Será um quaresma e tanto, no Rio e em todo o país
A pergunta faz parte da vida em qualquer cidade turística: a quem pertence nossa metrópóle? Cada cidade vai trabalhando a equação visitante/morador, todo dia, toda hora. Não seria diferente aqui na Cidade Maravilhosa, onde o Carnaval de rua e o turismo crescem com cada ano que passa.
A resposta governamental também cresce, com um número sempre maior de banheiros portáteis e fiscais de todo tipo. O Rio estava programado para ter um policiamento de quase 50 mil homens e mulheres, praticamente o efetivo total da polícia militar.
Não sabemos ainda o número total de turistas carnavalescos, mas esperava-se um milhão, mais 9% do que em 2014. No porto, mais navios transatlânticos do que nunca, e a esperança de que os marmanjos de fora gastassem uns R$ 20 milhões, total. Os 456 blocos quer iriam para as ruas aguardavam um total de cinco milhões de foliões.
Apesar de promessas, por parte dos governantes, de maior fiscalização e atenções redobradas, parece que esse Carnaval — de rua– foi um dos mais difíceis. Recebemos turistas e renda a mais, sim, mas ganhamos o caos também. Uma associação de moradores pretende fazer um balanço do Carnaval em Ipanema ao Ministério Público, mês que vem.
Há relatos de arrastões e assaltos, generalizados durante os blocos, de caos na saída da rodoviária, de acampamentos de vendedores ambulantes nas praias da Zona Sul, lixo, fedor, acidentes horríveis e o esfaqueamento mortal de um turista alemão na rua Uruguaiana, centro da cidade.
Enquanto a prefeitura requereu que a Ambev, patrocinadora do Carnaval de rua, credenciasse os ambulantes para vender a cerveja dela, coexiste a clássica informalidade brasileira.
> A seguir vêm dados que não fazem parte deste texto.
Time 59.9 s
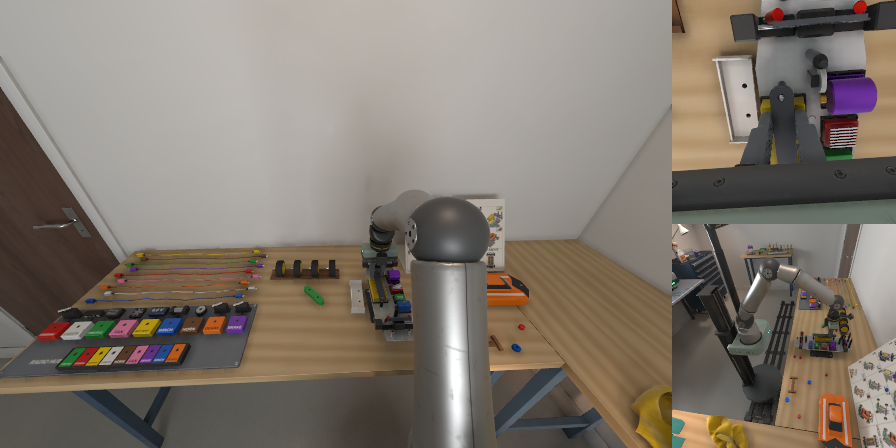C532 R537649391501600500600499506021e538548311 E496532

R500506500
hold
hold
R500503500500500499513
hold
Uma filial do supermercado Zona Sul vendia exclusivamente para os credenciados; outro, bem maior, vendia, e muito, para qualquer um.

Mistura saudável: a Zona Sul também é da Zona Oeste, de onde vem o costume de se fantasiar de Clóvis, ou “bate-bola”, no Carnaval
De maneira geral, o patrocínio em si está minguando, talvez como reflexo da situação econômica do país e da região metropolitana do Rio, muito dependente no setor de petróleo em gás, que passa pela pior crise de sua existência.
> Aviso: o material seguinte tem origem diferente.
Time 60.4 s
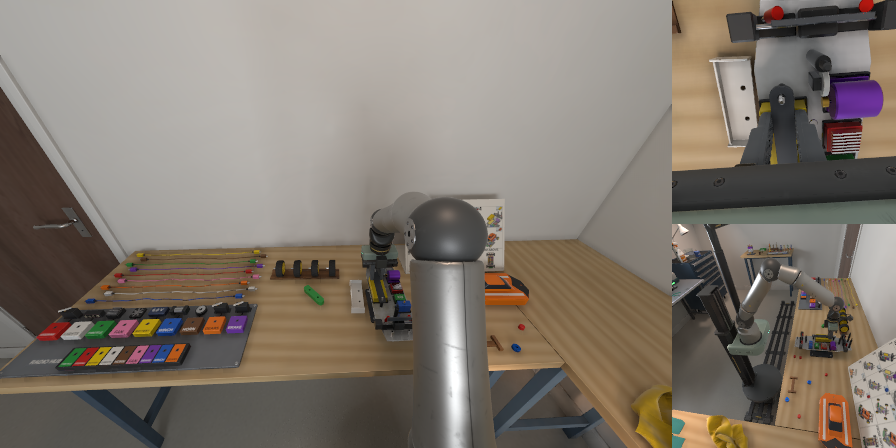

Possivelmente, a dureza econômica acabe por colocar os pés dos foliões mais firmemente no chão, levando a um Carnaval mais democrático e autêntico. Pela primeira vez, neste ano, era possível comprar ingressos para um camarote, antes restrito a convidados de empresas e governos. Por outro lado, lamentam tradicionalistas, havia camarote tocando música funk, entre desfiles.
Carnaval é bom para esquecer de crises, mas é também uma ocasião para brincar com tristes realidades. Neste vídeo, uma escola de samba fictícia canta algumas verdades. É bem no espírito momesco que tenha sido produzido pela rede Globo, a mídia que mas enaltece e lucra com o Carnaval.
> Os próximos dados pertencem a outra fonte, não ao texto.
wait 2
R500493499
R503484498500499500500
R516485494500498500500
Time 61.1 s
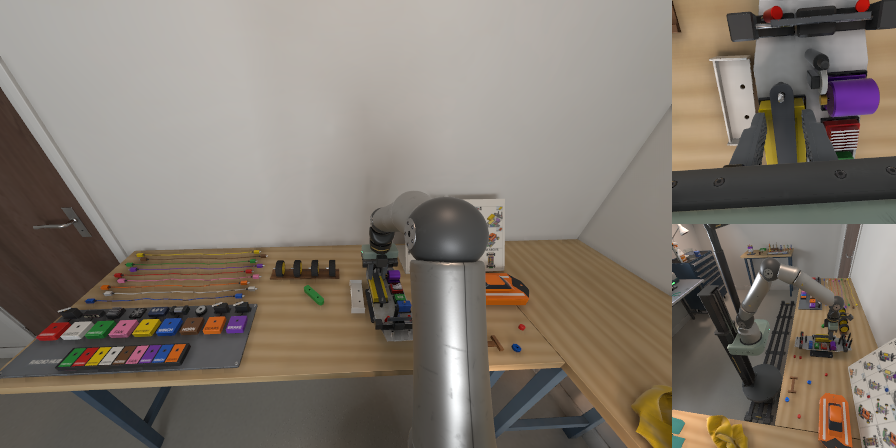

Muitos cariocas que ficaram na cidade durante o Carnaval perguntam se não está na hora, já que parece impossível administrar adequadamente os festejos, de diminuir ou centralizar as atividades de rua. Diante dos investimentos da Ambev e da Dream Factory, (empresa de organização de eventos qu pertence ao criador do Rock in Rio, Roberto Medina) porém, não será fácil mudar a trajetória da festa, de crescente participação, com tudo de bom e ruim que isso nos traz.
Sua blogueira confessa um certo estado rabugento, no tocante a Carnaval, neste ano. Foi impossível se esquecer da estiagem que afeta o sudeste do país, com políticos se ausentando do mais do que necessário papel de liderança e visão. Como brincar, quando logo pode acabar a água — com efeitos drásticos no quadro energético do país?
[Atualização: Para combinar com o momento, na quarta-feira de cinzas os jurados selecionaram a Beija-Flor como escola vencedora do desfile no Sambódromo: supostamente, a escola recebeu fundos do ditador do Guiné Equatorial, por meio de construtoras brasileiras que fazem obras naquele país — algumas das mesmas citadas no escándalo Lava-Jato, atualmente sob investigação.]
Uma escola de samba entendeu a seriedade da situação. Mocidade Independente de Padre Miguel fez um desfile sobre o fim do mundo. Mas não se preocupe, caro leitor: o foco do enredo, bem no estilo brasileiro de aproveitar a vida, foi o que cada um de nós faria se tivéssemos apenas mais um dia na terra.